Tuesday, July 05, 2011

Pegs and Holes

I mentioned 4 months ago a controversial post by the Dilbert cartoonist, Scot Adams. He has done it again, with this:
If you have a round peg that doesn’t fit in a square hole, do you blame the peg or the hole? You probably blame neither. We don’t assign blame to inanimate objects. ...

Now consider human males. No doubt you have noticed an alarming trend in the news. Powerful men have been behaving badly, e.g. tweeting, raping, cheating, and being offensive to just about everyone in the entire world. The current view of such things is that the men are to blame for their own bad behavior. That seems right. Obviously we shouldn’t blame the victims. I think we all agree on that point. Blame and shame are society’s tools for keeping things under control.

The part that interests me is that society is organized in such a way that the natural instincts of men are shameful and criminal while the natural instincts of women are mostly legal and acceptable. In other words, men are born as round pegs in a society full of square holes.
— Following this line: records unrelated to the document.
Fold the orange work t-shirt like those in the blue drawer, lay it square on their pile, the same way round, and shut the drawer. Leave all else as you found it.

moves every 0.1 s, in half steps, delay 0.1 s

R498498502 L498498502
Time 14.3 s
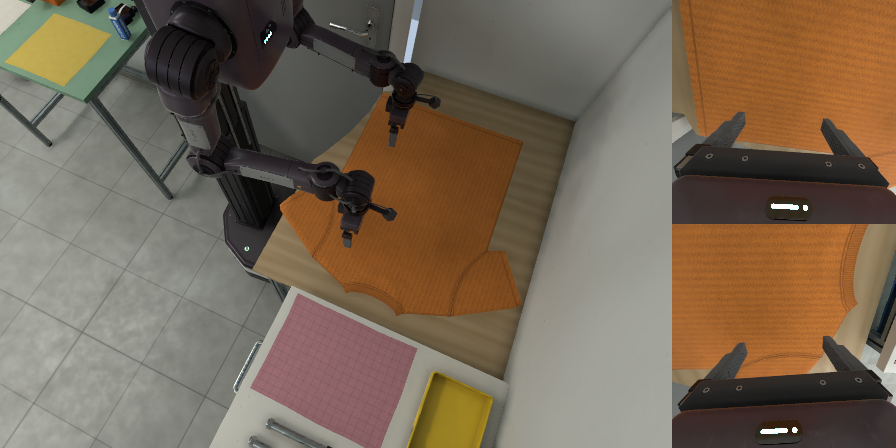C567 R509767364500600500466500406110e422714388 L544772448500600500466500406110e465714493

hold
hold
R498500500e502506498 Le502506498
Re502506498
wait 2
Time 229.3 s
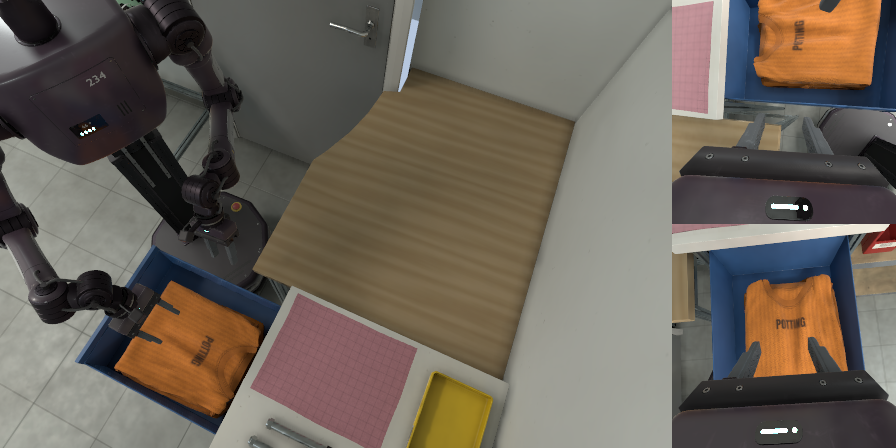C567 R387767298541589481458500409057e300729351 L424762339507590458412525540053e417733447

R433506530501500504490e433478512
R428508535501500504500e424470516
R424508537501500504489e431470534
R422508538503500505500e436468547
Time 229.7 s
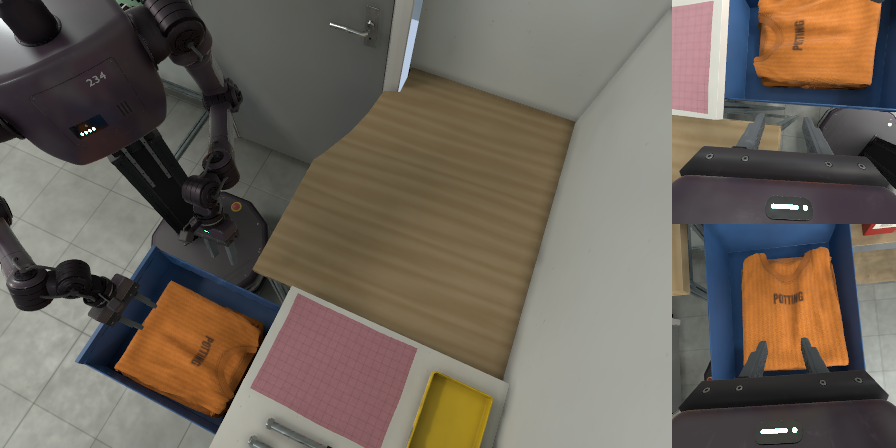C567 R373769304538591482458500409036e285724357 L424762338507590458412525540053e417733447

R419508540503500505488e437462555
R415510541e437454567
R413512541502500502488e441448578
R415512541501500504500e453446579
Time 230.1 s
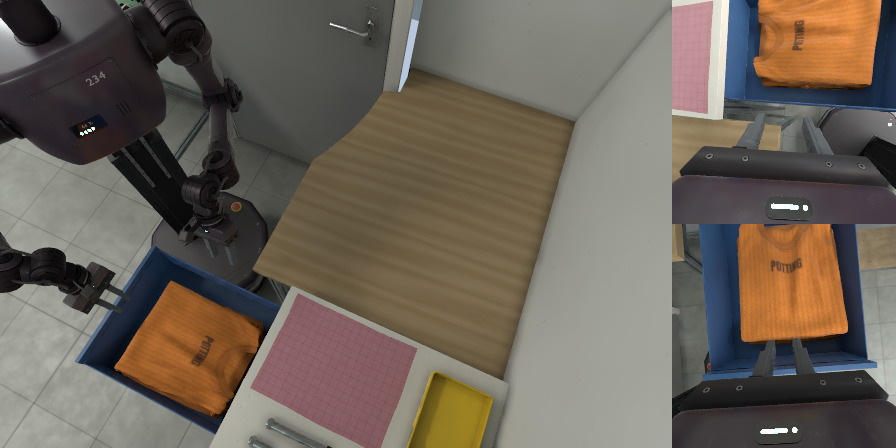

Whose fault is that? Do you blame the baby who didn’t ask to be born male? Or do you blame the society that brought him into the world, all round-pegged and turgid, and said, “Here’s your square hole”?

The way society is organized at the moment, we have no choice but to blame men for bad behavior.
The feminist blogs have posted scathing attacks, and Adams has defended himself.

Dilbert is not hard to understand. He is a cartoonist. He tries to be thought-provoking and entertaining at the same time. He finds humor in looking at the world in unconventional ways. He is often trying to make a point, but he does not have a larger agenda.

And yet the feminists who attack him cannot seem to understand what he is saying. Some were offended that he might be making excuses for the French Socialist IMF banker DSK who was accused of rape, but DSK was released today based on evidence that the accuser was paid to frame him.

I think that the attacks on Adams have only proved the validity of his points. His latest post has a disclaimer for the feminists who do not understand him, but I doubt that it will make any difference.

The pegs and holes problem starts in kindergarten. I have girls, not boys, so I was not complaining. Their schools were structured around things that girls want to do, not boys. Only about half the time was devoted to some sort of learning. The rest of the time some female teacher was leading an activity that was primarily of interest to the girls.

Needless to say, the problem extends to the family court, and all of its psychologists, social workers, mediators, etc.